I tried to speed up, but the thick clear goop over the world was hardening. My heart rammed against the walls of my chest, pulsing in my throat and wrists and eyes so hard, like it wanted to escape.

The world popped back up to speed like a rubber band, and I was flung forward as if a huge warm hand had reached down and tapped me like a pool ball. Almost fell, caught myself, and leapt over the last garden box, clearing it with feet to spare.

Sound rushed back in. Ice crackling, gravel flying, my own footsteps a hard tattoo against frozen ground, the harsh rhythm of my breathing, and behind me, padded footsteps and a high, chilling howl, queerly diluted through the odd, gleaming fog. The taste of oranges ran over my tongue again; I couldn’t spit to clear my mouth and wouldn’t have anyway, since it wasn’t just waxen oranges. I knew for sure now it meant something totally and completely bad was going down.
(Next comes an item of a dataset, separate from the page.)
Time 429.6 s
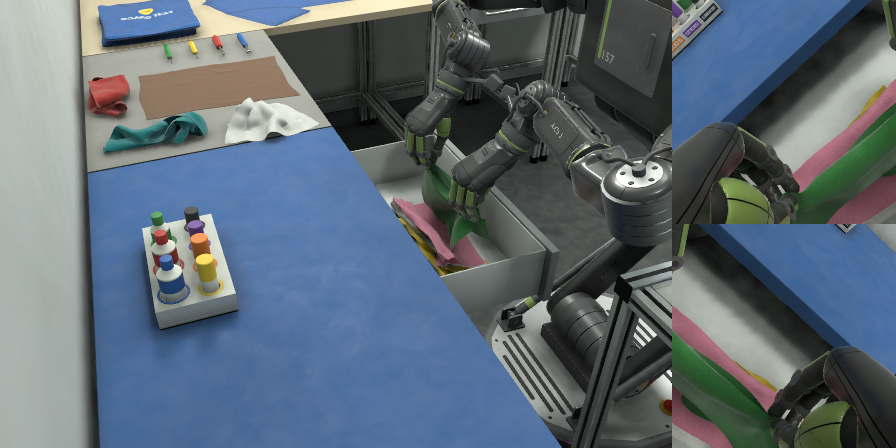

I ran for the trees like my life depended on it. Because I knew, deep down, that it did.

CHAPTER 8

Branches slapped at my face and hands. I leapt over a fallen log, crunched down in a pile of leaves, and fell. Scudgy leafmuck splorched up through my fingers. The darkness scored itself with little diamond holes of moonlight, sharp frozen reflections. I scrambled to my feet and took off again, dodging a creeping streamer of fog. The locket was a lump of ice on my chest.

Behind me, another howl lifted to the cold sky. This one was edged with broken glass and razors.

It burrowed into my head, scraping against the inside of my skull.

They’ve found my trail. I didn’t know who they were, or even why I was so sure they’d run across my scent. I just… knew, the way you know how to breathe or to pull your hand back from a hot stove. The way I knew to avoid the creeping little fingers of vapor rising from the ground.